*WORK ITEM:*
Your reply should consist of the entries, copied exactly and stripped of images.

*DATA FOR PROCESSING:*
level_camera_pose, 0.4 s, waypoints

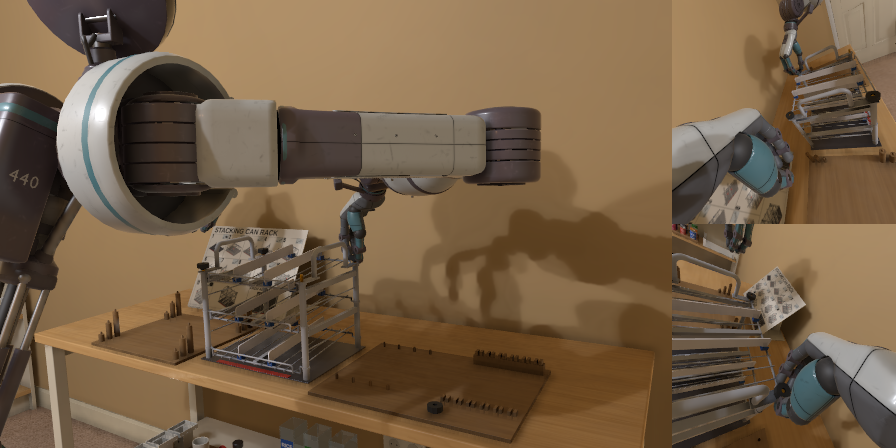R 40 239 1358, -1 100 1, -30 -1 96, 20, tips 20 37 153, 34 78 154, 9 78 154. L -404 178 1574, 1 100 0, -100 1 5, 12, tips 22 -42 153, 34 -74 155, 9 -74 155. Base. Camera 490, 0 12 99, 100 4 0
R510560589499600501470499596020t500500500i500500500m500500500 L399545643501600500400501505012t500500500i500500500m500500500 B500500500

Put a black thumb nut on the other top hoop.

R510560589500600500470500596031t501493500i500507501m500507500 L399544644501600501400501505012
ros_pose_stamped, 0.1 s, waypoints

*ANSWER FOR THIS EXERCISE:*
level_camera_pose, 0.4 s, waypoints

R 40 239 1358, -1 100 1, -30 -1 96, 20, tips 20 37 153, 34 78 154, 9 78 154. L -404 178 1574, 1 100 0, -100 1 5, 12, tips 22 -42 153, 34 -74 155, 9 -74 155. Base. Camera 490, 0 12 99, 100 4 0
R510560589499600501470499596020t500500500i500500500m500500500 L399545643501600500400501505012t500500500i500500500m500500500 B500500500

Put a black thumb nut on the other top hoop.

R510560589500600500470500596031t501493500i500507501m500507500 L399544644501600501400501505012
ros_pose_stamped, 0.1 s, waypoints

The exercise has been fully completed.